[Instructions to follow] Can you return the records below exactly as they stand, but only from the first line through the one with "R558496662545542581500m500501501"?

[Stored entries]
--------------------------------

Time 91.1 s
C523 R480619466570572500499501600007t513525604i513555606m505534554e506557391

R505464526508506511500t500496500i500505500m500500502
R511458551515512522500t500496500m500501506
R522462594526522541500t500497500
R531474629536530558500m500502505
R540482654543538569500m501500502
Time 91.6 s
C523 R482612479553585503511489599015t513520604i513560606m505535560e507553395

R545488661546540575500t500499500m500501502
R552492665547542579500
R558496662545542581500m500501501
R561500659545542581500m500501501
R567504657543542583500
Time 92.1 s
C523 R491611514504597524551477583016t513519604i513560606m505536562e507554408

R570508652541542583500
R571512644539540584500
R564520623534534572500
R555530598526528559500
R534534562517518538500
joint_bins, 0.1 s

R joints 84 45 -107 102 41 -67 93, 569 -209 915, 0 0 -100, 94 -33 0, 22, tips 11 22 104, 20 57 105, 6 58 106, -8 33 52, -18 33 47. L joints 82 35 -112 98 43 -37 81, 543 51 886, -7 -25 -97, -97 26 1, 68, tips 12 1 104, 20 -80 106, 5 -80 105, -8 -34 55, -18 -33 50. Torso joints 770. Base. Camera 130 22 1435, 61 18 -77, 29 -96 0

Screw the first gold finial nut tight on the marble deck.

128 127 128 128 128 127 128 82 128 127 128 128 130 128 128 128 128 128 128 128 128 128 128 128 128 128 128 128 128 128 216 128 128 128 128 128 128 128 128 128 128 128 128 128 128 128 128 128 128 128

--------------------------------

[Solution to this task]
Time 91.1 s
C523 R480619466570572500499501600007t513525604i513555606m505534554e506557391

R505464526508506511500t500496500i500505500m500500502
R511458551515512522500t500496500m500501506
R522462594526522541500t500497500
R531474629536530558500m500502505
R540482654543538569500m501500502
Time 91.6 s
C523 R482612479553585503511489599015t513520604i513560606m505535560e507553395

R545488661546540575500t500499500m500501502
R552492665547542579500
R558496662545542581500m500501501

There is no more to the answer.